她俩是走着回家的。不管妹妹怎么追问,苏珊就是不肯说明她这么做的原因。那天下午,安妮没有在自家花园里见到弗莱德,她并不感到奇怪。在此之前,她也目睹了姐姐和弗莱德吵架的情景,赌气的时间从来不长。但是,那个周六,弗莱德依然没有露面。礼拜天没有。星期一,弗莱德也没去上学,这是苏珊后来说出来的。星期三,警察逮捕了弗莱德,原因是酒后驾车,地点在大瀑布城的下区。经审讯后,警察去弗莱德家,发现了他父母的尸体:母亲在卫生间里,父亲在车库里。父亲的尸体裹了一半毛毯和硬纸板,好像弗莱德准备几天后就去抛尸。

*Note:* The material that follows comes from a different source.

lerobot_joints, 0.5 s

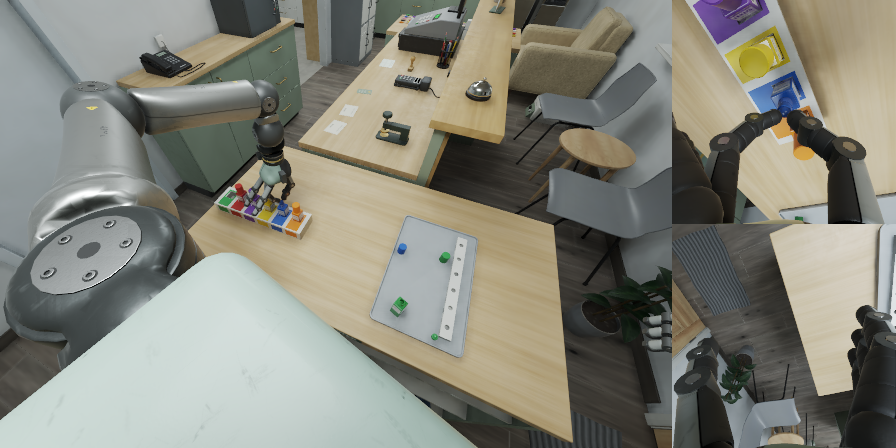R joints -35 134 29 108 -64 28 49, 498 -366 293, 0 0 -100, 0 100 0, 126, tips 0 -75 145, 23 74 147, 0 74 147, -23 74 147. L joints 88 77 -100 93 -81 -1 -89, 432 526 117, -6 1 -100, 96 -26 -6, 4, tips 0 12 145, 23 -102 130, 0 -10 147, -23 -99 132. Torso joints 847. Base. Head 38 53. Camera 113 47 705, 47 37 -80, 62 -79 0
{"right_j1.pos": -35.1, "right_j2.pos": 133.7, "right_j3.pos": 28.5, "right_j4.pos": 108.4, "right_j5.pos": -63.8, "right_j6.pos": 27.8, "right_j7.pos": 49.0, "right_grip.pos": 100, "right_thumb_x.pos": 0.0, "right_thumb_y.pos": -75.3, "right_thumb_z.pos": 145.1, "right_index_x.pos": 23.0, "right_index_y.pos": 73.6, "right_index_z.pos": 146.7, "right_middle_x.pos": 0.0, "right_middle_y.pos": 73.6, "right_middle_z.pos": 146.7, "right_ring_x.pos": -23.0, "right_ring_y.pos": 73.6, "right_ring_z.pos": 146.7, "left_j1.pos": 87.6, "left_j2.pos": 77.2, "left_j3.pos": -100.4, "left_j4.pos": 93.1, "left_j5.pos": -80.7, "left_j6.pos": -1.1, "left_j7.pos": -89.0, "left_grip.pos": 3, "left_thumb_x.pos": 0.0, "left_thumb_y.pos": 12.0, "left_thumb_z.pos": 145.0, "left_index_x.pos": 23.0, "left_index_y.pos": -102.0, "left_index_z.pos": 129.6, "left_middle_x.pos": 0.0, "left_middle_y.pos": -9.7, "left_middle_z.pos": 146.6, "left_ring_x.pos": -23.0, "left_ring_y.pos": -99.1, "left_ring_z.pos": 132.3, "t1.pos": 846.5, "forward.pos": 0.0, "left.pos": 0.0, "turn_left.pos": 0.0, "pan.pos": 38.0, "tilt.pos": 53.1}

一向沉着、冷静的苏珊,自从这桩凶杀案发生后就精神崩溃了,在后来的几年中常常要去看精神科医生。相反地,虽然这件事也断断续续对安妮后来的生活产生阴影,但她一如既往。眼下,她甚至没有梦见过弗莱德,就算梦见了,她也有所提防:只要一醒来,立刻忘掉了。
到了十七岁,安妮去旧金山读书了。苏珊在两年前就先去学习了,攻读医学,地点在伯克利大学。苏珊与另外两个女大学生合租一个公寓,地点在奥克兰南部,圣莱安德罗附近。她时不时地总给父母写信。安妮来到后,发现姐姐的状况非常可悲。苏珊不念书,白天睡大觉,夜里不知去向,直到天亮才回宿舍。安妮读英语文学,还上印象派绘画的课程。下午,在伯克利一家咖啡馆里打工。最初几天,她就住在姐姐的房间里。本来,她可以这样无限期地住下去。苏珊白天睡觉,而这个时候安妮正在大学里。晚上,姐姐很少回宿舍。安妮甚至没必要另外搭床铺。但是,一个月后,安妮搬到哈吉特大街去了,就在伯克利,距离她打工的咖啡馆很近,这样就见不到姐姐了。但是,她还是经常打电话给姐姐(安妮记得接电话的总是她的室友),想问问她的情况,想把大瀑布城的消息说给她听,想问问她需要什么东西。安妮跟苏珊能说上话的寥寥几次里,姐姐都是醉醺醺的。一天上午,有人告诉安妮:你姐姐已经不住在那里了。安妮连续十五天在整个伯克利寻找姐姐。没有找到。最后,一天夜里,安妮给在大瀑布城的父母打电话。接电话的人竟然是苏珊。安妮大吃一惊。她在某种程度上有上当受骗的感觉。苏珊说,她彻底不读书了,打算在一座安静、整洁的城市重新开始生活。安妮回答说,你无论做什么都会做好的,其实她心里认为,姐姐的状况很糟糕,此前把好端端的时光白白浪费掉了。